Deuxième livraison de la monumentale anthologie consacrée à l’un des univers les plus forts de Jack Vance, celui de la Terre Mourante. Je dis deuxième parce que les éditions ActuSF ont prévu une parution coupée en trois. Ne leur en voulons pas, compte tenu de l’ampleur du projet, mieux vaut avoir les reins solides pour se lancer dans une telle entreprise.
Bon, je ne vous refais pas la déclaration d’amour servant de prélude à mon précédent article, je vous y renvoie. Attaquons-nous plutôt à la bête.

Si dans l’ensemble, ce deuxième volet des Chansons de la Terre Mourante se laisse lire sans déplaisir, il lui manque tout de même LE texte se dégageant du lot, ce petit plus faisant toute la différence entre un recueil juste sympathique et une anthologie indispensable. Pourtant, on trouve du lourd au sommaire. Excusez du peu, Lucius Shepard, Tanith Lee, Neil Gaiman, Elizabeth Moon, John C. Wright et Tad Williams. On ne peut pas parler de perdreaux de l’année. Hélas, si ces différents auteurs ont investi l’univers de la Terre mourante avec déférence, respectant ses codes, sa tonalité picaresque, son humour cynique, ils n’ont pas su apporter cette touche personnelle faisant toute la différence entre un hommage compassé et une nouvelle pétillante de malice et d’invention. Dommage…

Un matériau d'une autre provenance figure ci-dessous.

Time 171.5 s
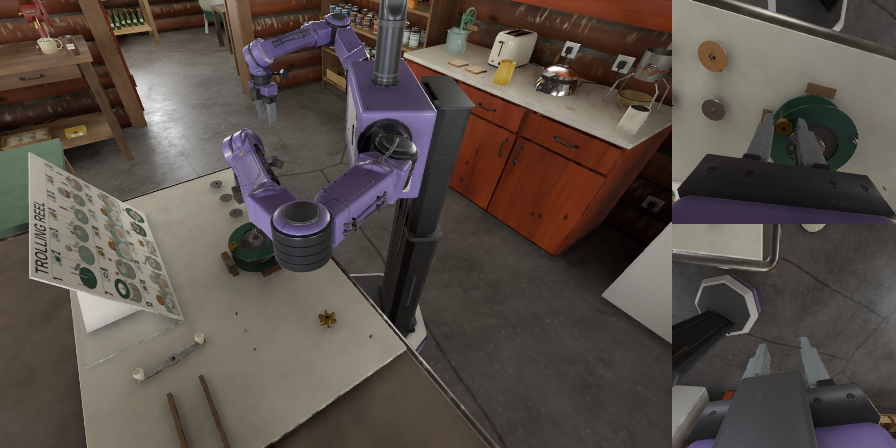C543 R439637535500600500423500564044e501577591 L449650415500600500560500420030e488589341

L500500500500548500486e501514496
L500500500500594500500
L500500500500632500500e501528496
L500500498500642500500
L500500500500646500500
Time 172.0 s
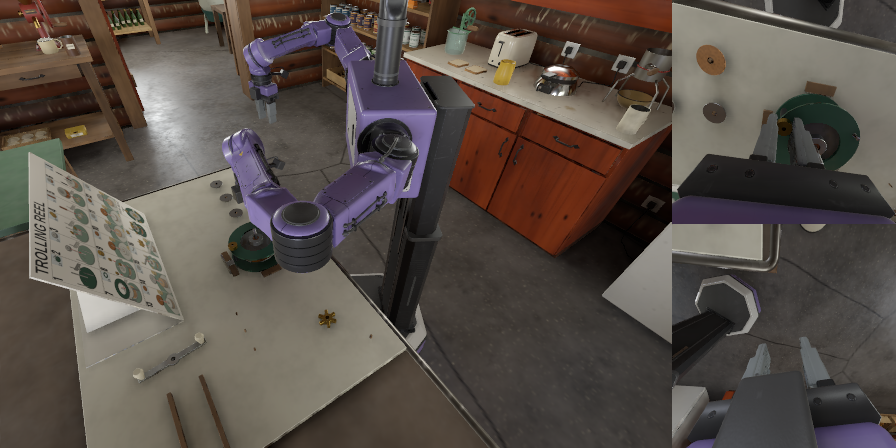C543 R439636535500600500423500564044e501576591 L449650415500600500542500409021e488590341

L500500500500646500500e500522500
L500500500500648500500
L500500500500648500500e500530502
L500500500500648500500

Passons maintenant à la revue de détail.
L’anthologie s’ouvre par une nouvelle de Tanith Lee, auteure britannique dont j’ai apprécié le premier volume du Dit de la Terre plate, m’ennuyant très rapidement des redites très plates lui faisant suite. « Evillo l’ingénu » montre le danger représenté par les récits d’aventure sur les esprits simples. Enfant trouvé, le jeune homme a été élevé et maltraité, conformément à la tradition locale à Ratgrad, par ses parents adoptifs. Un jour de fête, les villageois reçoivent la visite d’un fabuliste qui les régale de contes incroyables. Comme le village de Ratgrad n’offre guère de perspective d’aventure, Evillo part pour éprouver son destin, à l’exemple des héros qui l’ont tant émerveillé, en particulier le fameux Cugel. Chemin faisant, il rencontre un mystérieux escargot qui lui procure tout ce qu’il désire et même davantage… Ne tergiversons pas, si ce texte ne manque pas de sel, je dois avouer que, passé l’argument de départ, l’histoire s’enferre dans les répétitions. C’est amusant, mais au final les ficelles paraissent un tantinet grossières. Heureusement, le twist final vient achever le calvaire d’une manière assez réjouissante.

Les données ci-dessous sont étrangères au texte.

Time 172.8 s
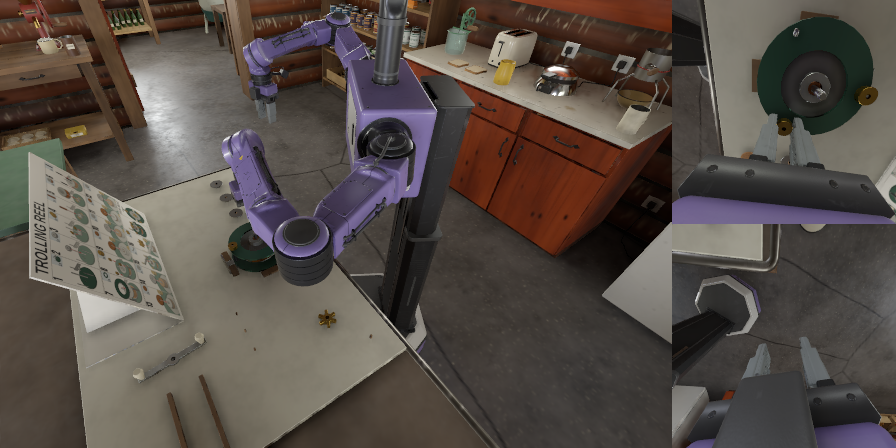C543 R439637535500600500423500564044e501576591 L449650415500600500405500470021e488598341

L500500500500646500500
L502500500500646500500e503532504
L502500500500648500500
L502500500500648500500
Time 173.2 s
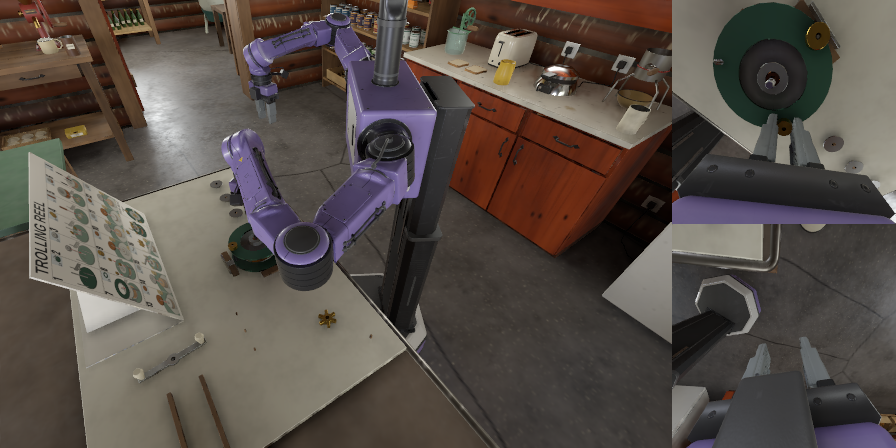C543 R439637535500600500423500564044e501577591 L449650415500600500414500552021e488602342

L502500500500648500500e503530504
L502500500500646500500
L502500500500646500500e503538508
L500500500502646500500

On continue avec « Les Traditions de Karzh » de Paula Volsky. Pour stimuler son neveu, incorrigible dilettante préférant la gaudriole à l’apprentissage studieux des leçons de magie, Dhruzen de Karzh le met dans une situation où le jeune homme n’a d’autre choix que de s’amender ou de mourir dans d’atroces souffrances. Et le voilà parti, en quête d’un moyen de rattraper ses lacunes à peu de frais… À bien des égards, j’ai trouvé cette nouvelle fort sympathique mais, revers de la médaille, elle ne laisse pas de trace…

Le titre de la nouvelle de Tad Williams annonce la couleur. « La Tragédie lamentablement comique (ou la comédie ridiculement tragique) de Lixal Laqavee » raconte comment le comédien d’une troupe itinérante contraint un magicien à lui livrer quelques sorts pour escroquer le public. Mais le magicien lui réserve bien entendu une mauvaise surprise… Paradoxalement, j’ai trouvé ce court texte assez longuet et convenu. Mais bon, il se laisse lire et on ne peut pas l’accuser d’engendrer la mélancolie.

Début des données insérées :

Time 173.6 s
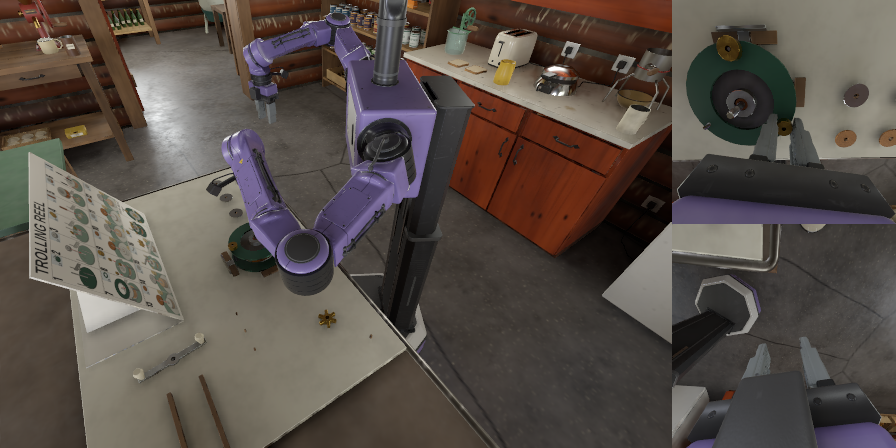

Dans « La Proclamation de Sylgarmo », Lucius Shepard opte pour le changement de perspective en adoptant le point de vue des ennemis de Cugel. La proposition est originale, malheureusement, Shepard se contente de faire le boulot sans véritable panache. Ceci dit, le texte se situe quand même dans le haut du panier de l’anthologie.

Passons rapidement sur « Gorlion d’Almérie » que j’ai trouvé tout simplement exécrable. Matthew Hughes semble avoir bâclé l’intrigue de ce huis-clos. Vraiment fâcheux et frustrant.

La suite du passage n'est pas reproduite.